- Born: Esther María González 28 December 1925 Ponce, Puerto Rico
- Died: 6 February 2006 (aged 80) Río Piedras, Puerto Rico
- Spouse: Ivan Goderich
- Children: 2

= Esther Sandoval =

Puerto Rican actress (1925–2006)

Esther Sandoval (28 December 1925 – 6 February 2006) was a Puerto Rican actress and a pioneer in Puerto Rico's television.

==Early years==
Sandoval was born Esther María González in Ponce where she received her primary and secondary education. After graduating from Salinas High School, she attended Colegio Percy de Ponce (Percy College of Ponce) and earned a degree in secretarial sciences.

==Radio actress==
Sandoval went to work for El Día, a local newspaper in Ponce. She first came into contact with the field of communications when she went to work as a secretary for Emilio Huyke in the radio station WPAB. She auditioned and was named director of a program directed towards a female audience. In 1949, she informed her parents that she wanted to become an entertainer and she left for San Juan, despite their protests, and went to work for Ángel Ramos' "Radio El Mundo", which later became known as WKAQ. She was given the surname "Sandoval" by the Argentine actress Queca Guerrero. Sandoval landed roles in radionovelas (radio soap operas) and became known in Puerto Rico as "The Queen of the Radio Operas".

==Television debut==
In 1954, Sandoval became a pioneer in the island's television when she participated, alongside Mario Pabón and Lucy Boscana, in Puerto Rico's first televised telenovela Ante La Ley which was transmitted through Telemundo. The soap opera caused a national scandal in Puerto Rico because in one scene she kissed her co-star Pabon in the mouth, an act that was totally unheard of in those days.

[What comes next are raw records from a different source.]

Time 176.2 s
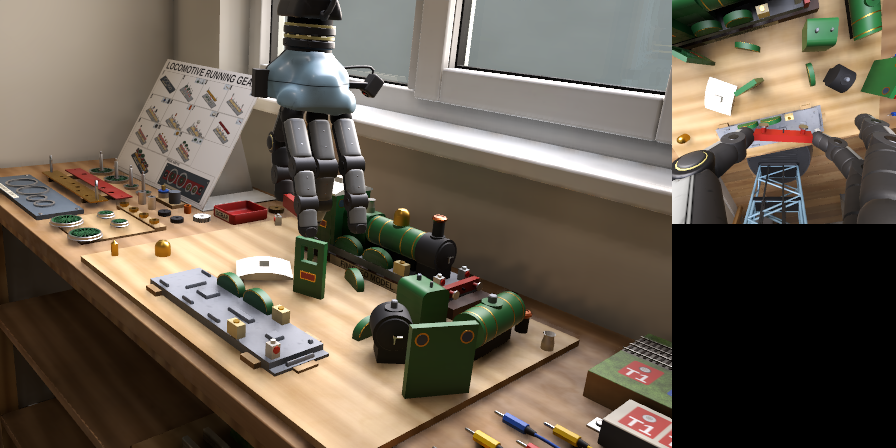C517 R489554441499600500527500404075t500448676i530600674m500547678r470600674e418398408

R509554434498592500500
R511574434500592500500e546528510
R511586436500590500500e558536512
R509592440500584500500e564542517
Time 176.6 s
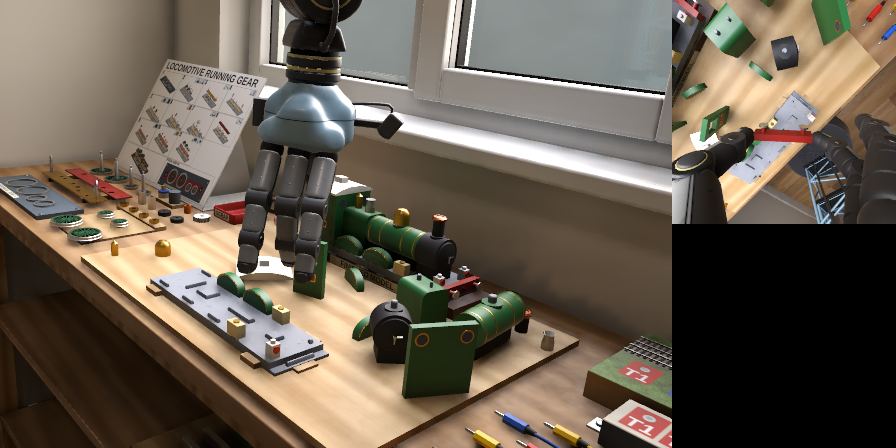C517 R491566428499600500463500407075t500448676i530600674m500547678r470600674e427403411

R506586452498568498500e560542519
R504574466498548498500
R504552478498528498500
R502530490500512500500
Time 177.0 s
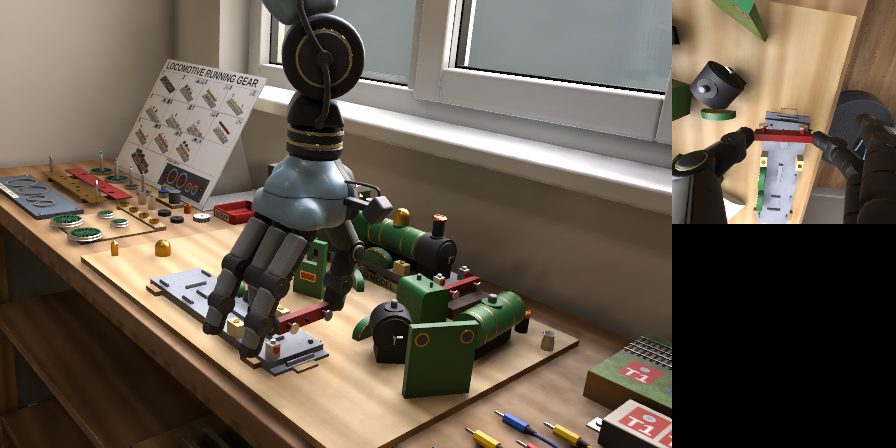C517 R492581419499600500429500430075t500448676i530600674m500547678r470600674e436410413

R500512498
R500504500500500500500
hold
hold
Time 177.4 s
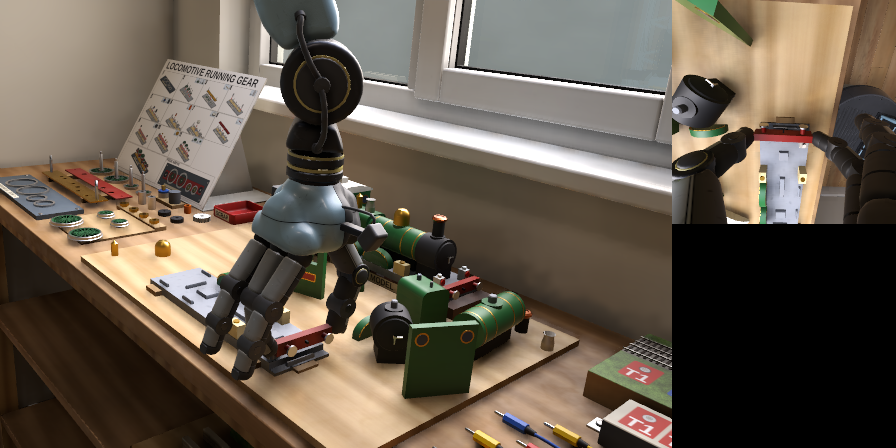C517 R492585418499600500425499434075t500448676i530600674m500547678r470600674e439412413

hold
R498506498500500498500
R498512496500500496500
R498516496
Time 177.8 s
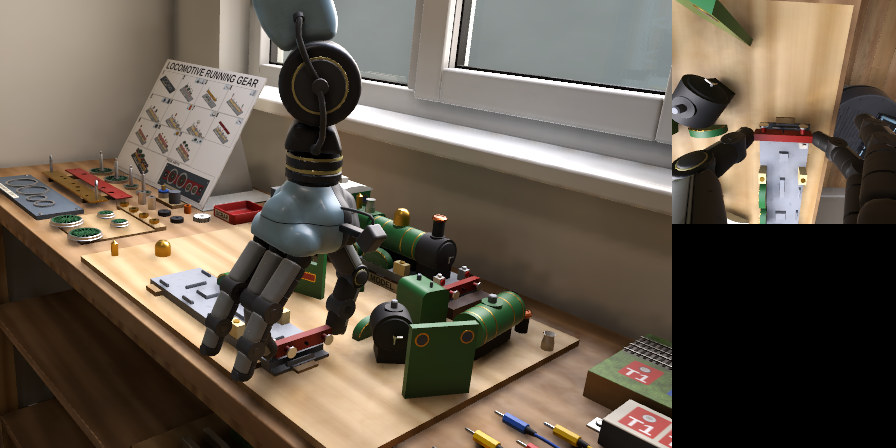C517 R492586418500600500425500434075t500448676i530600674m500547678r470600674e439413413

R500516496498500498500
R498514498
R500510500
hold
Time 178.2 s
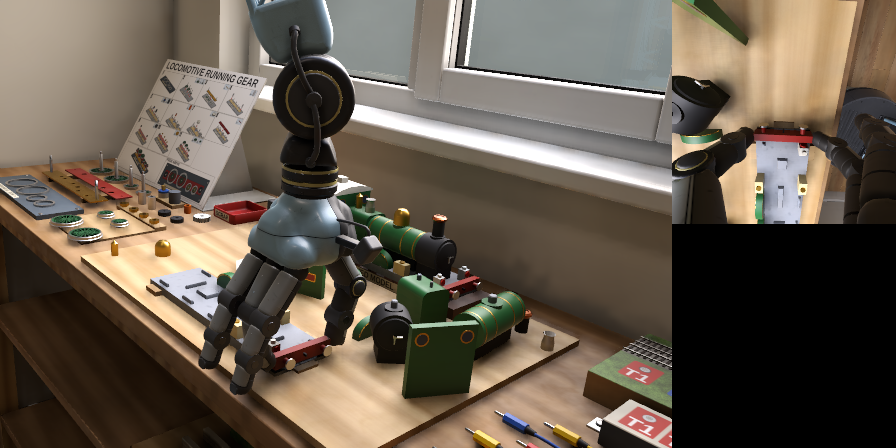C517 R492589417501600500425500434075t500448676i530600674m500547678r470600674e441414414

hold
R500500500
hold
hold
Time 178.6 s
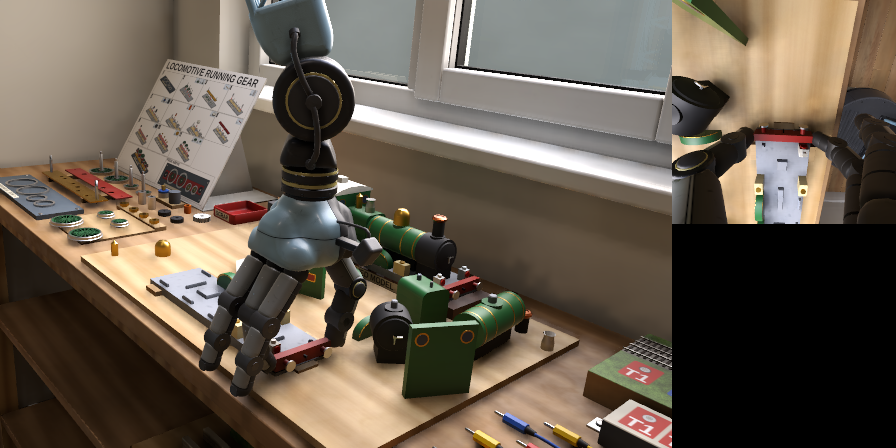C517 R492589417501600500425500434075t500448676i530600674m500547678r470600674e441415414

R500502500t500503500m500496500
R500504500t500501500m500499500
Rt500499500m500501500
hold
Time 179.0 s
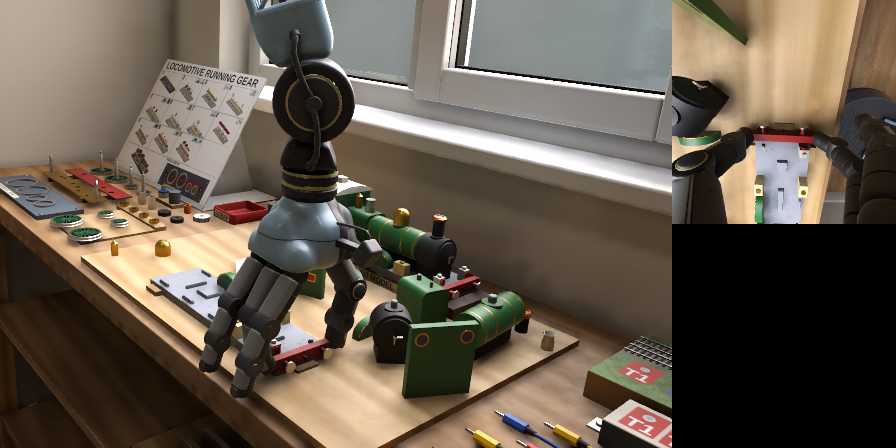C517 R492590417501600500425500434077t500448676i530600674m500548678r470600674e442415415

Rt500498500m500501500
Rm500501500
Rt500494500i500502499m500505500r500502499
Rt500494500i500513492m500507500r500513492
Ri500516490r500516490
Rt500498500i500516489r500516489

==Theater in New York City==
Sandoval traveled to New York City, where she joined Míriam Colón's theatrical group "El Circulo Dramatico" (The Drama Circuit). Later she founded her own theatrical group and named it "Experimental Hall of Theater". They were located at the Lucerne Hotel of New York. There she produced and starred in Té y Simpatía (Tea and Sympathy) and Dondé esta la Luz? (Where is the Light?). Before returning to Puerto Rico, Sandoval made several presentations in the Teatro Puerto Rico.

==Return to Puerto Rico==
In 1959, Sandoval returned to the island and married Ivan Goderich, a Cuban soap opera musical director. They had two daughters, Yara Goderich and Ivonne Goderich. Ivonne would follow her mother's footsteps and become an actress herself. Sandoval continued working in soap operas, such as Bodas de Sangre (Blood Wedding), La Novia (The Bride), La Rosa Taluada, Un Tren Travia llamada Deseo, Santa Juana de America and Los Soles Truncos, where she acted alongside her daughter Ivonne and her son-in-law Xavier Cifre. She also lent her voice in the Spanish translation of movies. She was the voiceover of Joan Crawford, Barbara Stanwyck and Rosalind Russell. In 1978, her supporting role in the Telemundo soap opera Cristina Bazán was thoroughly acknowledged, alongside José Luis Rodríguez and Johanna Rosaly. In 1979, she participated alongside Norma Candal, Alicia Moreda, Gladys Rodríguez and Otilio Warrington in Jacobo Morales' movie Dios los Cría (And God Created Them), where she played the role of a prostitute.

==Awards and recognitions==
According to El Vocero (See reference) Sandoval received many awards and recognitions, including:
- Best Actress and Best Actress of the Year (1955)
- Golden Coqui for Best Actress (1966)
- Golden Aqueybana (1968 and 1974)
- Selected amongst the most distinguished Puerto Rican women during the celebration of the International Year of the Women
- The Golden Coral Award from the Festival of the New Latin Movie in Havana for her role in Díos los Cría
- The Legislative Assembly of Puerto Rico approved a life pension for her in 1998 in honor of her valuable contributions to the Puerto Rican theater
- The Puerto Rican Institute of Culture dedicated its 46th Festival of the Puerto Rican Film industry to her (1998)

Amongst the movies in which she participated are:

- Creature from the Haunted Sea (1961)
- Thunder Island (1963) - Rena
- Traitors of San Angel (1967) - Doña Consuelo
- Las Pasiones Infernales (1969)
- "Cristina Bazán (1978) TV series - Rosaura Alsina
- Dios los Cría (1979) - Old Prostitute
- La Otra Mujer (1980) TV series

==Later years==
In the late 1990s, Sandoval suffered from the complications of various health problems such as Alzheimer's disease, chronic diabetes and a cerebral hemorrhage, which left part of her body paralysed. She had been hospitalized at the Antiilas Hospital of Rio Piedras for several years, before dying on February 6, 2006. Her body was cremated on February 10, in accord with her wishes.